Updated: October 4, 2017

After a year of irrational exuberance, the future does not look so bright for Manila’s ambitious resort casino project.

The Philippines hopes to become the next big thing in the world of integrated resort casinos, making gambling news with major developments like the $1.3 billion Solaire, which opened last March, 2013. Three other billion dollar resorts are being planned for Entertainment City in Manila Bay. Taking wind out of investor sails, however, are the disappointing initial profit figures.

Bloomberry Resorts, the company that owns Solaire, reported that the casino lost $6 million during its first 9 months of operation. The firm blamed the losses on “mistakes and inefficiencies” by consultant Global Gaming Asset Management, which had been contracted to run the operation.
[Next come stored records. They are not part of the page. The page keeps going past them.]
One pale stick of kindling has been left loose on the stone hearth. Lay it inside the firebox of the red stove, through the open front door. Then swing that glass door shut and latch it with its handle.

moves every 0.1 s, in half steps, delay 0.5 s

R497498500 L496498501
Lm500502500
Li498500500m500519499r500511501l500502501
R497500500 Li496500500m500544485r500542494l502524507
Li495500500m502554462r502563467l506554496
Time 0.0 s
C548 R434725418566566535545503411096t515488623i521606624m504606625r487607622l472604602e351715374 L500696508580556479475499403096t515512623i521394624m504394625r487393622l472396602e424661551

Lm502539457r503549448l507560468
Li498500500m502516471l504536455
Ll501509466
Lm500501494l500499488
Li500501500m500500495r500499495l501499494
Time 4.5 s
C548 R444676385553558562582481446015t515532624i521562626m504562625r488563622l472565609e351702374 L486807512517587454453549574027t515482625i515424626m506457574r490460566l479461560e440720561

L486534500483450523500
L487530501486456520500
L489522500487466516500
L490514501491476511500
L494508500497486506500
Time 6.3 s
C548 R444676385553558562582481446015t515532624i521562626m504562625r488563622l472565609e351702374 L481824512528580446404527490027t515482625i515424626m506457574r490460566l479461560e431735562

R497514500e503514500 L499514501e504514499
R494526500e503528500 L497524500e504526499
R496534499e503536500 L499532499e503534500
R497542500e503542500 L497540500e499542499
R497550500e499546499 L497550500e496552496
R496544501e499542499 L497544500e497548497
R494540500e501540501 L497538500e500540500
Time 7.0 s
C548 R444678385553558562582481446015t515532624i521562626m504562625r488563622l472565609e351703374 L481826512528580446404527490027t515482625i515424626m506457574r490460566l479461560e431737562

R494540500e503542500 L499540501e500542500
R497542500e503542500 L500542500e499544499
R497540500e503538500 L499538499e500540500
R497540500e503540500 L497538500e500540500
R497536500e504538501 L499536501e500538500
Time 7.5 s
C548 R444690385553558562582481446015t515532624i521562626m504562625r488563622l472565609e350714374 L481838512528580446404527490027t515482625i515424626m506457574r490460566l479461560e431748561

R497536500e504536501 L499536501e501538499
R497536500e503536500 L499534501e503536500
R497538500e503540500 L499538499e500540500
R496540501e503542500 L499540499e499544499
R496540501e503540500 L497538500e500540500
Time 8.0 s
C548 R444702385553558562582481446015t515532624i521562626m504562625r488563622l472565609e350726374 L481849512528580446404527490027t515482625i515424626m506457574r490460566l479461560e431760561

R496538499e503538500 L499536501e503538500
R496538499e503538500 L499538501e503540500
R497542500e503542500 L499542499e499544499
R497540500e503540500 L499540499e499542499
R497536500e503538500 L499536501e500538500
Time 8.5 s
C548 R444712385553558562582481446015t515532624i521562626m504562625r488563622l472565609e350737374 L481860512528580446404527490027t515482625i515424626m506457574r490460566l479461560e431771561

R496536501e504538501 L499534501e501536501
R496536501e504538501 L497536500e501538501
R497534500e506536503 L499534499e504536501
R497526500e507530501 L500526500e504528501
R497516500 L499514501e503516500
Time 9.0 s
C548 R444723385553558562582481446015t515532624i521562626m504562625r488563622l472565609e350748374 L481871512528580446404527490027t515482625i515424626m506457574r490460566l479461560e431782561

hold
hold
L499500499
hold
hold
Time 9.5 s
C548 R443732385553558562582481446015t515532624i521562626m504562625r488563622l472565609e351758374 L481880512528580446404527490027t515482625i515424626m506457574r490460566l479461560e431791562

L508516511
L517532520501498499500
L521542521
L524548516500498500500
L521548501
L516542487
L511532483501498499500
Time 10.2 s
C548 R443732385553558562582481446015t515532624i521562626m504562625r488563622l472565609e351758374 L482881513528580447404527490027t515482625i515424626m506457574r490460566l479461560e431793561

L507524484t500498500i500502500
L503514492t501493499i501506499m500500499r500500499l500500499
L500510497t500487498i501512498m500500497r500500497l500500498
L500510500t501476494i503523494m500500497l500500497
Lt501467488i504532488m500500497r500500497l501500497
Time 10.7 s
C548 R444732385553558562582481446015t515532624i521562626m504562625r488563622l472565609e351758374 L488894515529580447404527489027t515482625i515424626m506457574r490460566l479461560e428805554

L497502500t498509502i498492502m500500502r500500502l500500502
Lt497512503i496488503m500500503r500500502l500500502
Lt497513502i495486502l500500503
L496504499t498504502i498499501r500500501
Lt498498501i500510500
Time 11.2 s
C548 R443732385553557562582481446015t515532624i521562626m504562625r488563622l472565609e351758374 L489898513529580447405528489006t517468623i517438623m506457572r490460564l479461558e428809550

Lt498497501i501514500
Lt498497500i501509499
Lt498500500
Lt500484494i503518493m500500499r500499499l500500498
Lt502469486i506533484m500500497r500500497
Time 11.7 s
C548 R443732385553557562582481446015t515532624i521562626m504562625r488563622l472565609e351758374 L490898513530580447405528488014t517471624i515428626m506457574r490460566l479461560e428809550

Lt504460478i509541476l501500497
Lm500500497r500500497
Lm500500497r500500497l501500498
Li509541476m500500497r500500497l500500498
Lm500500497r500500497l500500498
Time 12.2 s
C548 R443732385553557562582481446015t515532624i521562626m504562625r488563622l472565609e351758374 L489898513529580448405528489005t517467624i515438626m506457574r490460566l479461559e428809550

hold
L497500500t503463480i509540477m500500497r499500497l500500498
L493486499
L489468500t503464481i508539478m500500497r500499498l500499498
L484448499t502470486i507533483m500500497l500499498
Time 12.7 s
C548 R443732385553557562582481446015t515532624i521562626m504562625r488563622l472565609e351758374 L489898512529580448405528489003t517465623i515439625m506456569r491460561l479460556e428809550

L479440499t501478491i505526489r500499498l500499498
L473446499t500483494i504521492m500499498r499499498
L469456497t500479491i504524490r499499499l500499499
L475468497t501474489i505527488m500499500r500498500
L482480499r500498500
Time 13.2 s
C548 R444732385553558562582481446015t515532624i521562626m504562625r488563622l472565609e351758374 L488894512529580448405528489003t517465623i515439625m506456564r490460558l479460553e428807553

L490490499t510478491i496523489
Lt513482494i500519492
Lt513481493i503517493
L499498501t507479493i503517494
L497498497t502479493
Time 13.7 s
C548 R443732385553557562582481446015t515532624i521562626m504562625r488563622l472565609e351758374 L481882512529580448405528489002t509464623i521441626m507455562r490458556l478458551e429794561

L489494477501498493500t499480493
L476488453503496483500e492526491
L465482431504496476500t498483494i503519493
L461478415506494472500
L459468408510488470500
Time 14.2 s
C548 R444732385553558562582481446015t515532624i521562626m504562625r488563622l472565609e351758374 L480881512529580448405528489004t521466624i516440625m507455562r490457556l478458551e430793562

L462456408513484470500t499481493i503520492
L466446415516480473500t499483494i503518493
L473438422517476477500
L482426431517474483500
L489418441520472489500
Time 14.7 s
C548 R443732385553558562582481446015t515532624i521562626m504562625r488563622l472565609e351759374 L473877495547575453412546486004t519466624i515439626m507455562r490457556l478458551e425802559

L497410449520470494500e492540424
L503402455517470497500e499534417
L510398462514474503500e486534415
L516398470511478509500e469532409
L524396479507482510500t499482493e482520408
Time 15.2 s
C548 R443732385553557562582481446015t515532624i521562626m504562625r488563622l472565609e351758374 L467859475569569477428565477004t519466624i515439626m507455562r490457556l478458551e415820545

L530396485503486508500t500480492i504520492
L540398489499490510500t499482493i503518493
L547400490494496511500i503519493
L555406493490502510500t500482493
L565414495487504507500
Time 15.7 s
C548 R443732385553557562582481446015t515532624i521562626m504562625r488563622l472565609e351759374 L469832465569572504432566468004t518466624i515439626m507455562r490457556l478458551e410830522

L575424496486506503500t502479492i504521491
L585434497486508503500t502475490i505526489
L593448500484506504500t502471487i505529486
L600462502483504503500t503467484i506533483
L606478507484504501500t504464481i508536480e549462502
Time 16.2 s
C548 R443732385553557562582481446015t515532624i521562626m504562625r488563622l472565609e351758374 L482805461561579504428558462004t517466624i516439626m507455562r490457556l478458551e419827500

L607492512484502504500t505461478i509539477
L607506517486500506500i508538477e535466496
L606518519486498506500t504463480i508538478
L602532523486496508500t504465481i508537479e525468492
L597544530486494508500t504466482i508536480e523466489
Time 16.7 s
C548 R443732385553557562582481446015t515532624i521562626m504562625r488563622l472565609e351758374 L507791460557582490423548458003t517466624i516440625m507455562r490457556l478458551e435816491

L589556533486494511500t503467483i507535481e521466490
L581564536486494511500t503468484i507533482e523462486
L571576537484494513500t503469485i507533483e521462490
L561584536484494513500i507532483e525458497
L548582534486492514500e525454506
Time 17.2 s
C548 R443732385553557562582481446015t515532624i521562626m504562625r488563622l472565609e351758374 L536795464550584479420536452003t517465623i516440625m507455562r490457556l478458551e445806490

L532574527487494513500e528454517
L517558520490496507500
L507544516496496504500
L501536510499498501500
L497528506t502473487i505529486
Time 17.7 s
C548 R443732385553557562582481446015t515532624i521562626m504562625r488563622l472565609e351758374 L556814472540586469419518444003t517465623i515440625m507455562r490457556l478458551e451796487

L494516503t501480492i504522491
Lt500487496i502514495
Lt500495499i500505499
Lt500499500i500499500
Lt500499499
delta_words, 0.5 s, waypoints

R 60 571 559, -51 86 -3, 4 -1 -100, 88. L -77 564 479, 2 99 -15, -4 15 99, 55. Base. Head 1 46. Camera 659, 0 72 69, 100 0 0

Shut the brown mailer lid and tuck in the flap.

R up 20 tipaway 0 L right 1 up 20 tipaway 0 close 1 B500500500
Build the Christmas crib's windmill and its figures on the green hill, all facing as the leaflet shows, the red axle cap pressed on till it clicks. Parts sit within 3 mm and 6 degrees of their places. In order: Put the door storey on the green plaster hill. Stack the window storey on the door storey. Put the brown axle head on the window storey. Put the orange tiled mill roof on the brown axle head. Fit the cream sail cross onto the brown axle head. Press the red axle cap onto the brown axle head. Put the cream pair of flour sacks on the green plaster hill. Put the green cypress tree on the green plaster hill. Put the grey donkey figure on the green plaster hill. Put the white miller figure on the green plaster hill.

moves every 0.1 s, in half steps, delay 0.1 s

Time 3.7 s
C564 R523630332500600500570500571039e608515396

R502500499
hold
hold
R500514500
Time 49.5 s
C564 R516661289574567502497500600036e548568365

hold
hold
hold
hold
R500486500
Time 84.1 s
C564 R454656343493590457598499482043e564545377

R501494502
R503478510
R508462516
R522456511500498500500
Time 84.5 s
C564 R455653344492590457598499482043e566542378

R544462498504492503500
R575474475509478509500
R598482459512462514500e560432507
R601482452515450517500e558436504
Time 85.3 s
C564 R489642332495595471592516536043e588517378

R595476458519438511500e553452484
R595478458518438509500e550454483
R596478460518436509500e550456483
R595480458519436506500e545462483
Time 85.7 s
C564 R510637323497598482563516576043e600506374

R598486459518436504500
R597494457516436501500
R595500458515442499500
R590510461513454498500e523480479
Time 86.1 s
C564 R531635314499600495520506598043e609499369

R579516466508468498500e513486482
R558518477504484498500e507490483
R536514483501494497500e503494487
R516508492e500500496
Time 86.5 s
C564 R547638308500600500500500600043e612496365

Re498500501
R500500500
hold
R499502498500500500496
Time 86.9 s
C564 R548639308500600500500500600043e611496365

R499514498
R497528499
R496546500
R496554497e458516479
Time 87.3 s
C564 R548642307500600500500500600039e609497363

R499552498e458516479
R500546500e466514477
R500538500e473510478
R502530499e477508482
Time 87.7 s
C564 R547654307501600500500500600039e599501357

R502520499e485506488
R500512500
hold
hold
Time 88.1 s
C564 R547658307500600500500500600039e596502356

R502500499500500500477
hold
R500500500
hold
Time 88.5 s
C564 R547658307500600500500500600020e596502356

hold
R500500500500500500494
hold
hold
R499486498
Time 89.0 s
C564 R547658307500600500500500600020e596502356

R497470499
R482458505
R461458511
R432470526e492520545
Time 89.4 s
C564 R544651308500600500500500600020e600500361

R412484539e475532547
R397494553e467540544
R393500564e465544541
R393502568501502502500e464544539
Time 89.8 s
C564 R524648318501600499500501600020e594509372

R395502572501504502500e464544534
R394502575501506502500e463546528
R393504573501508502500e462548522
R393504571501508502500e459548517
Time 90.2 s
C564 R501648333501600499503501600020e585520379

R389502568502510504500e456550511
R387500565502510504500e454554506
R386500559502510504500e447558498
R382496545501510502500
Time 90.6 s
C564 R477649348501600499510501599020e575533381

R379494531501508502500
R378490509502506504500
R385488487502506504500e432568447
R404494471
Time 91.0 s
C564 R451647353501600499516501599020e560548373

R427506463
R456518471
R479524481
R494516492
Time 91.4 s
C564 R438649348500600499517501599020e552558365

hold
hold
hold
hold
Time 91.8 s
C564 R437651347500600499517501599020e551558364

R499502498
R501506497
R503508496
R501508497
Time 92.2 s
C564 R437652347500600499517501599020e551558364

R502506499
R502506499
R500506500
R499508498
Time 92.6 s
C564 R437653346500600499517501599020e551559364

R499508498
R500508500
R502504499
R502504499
The Resorts World Manila (RWM) also fared poorly in 2013, seeing a spike in overall revenue but a loss in net profit, due largely to expensive promotions and high operating costs. RWM was the first major casino project after Filipino gambling laws were revised to allow private investment in the industry. It appears to be struggling under added competition from Solaire.

Close to market saturation point?

Tight profit margins may be caused by a saturated market. For all their efforts, Filipino casinos have struggled to attract foreigners the way their counterparts in Macau and Singapore have. Much of their clientele is local, and domestic demand is not big enough to support such ambitious plans as Entertainment City. Don’t be surprised to see investors curb their enthusiasm on the Philippines.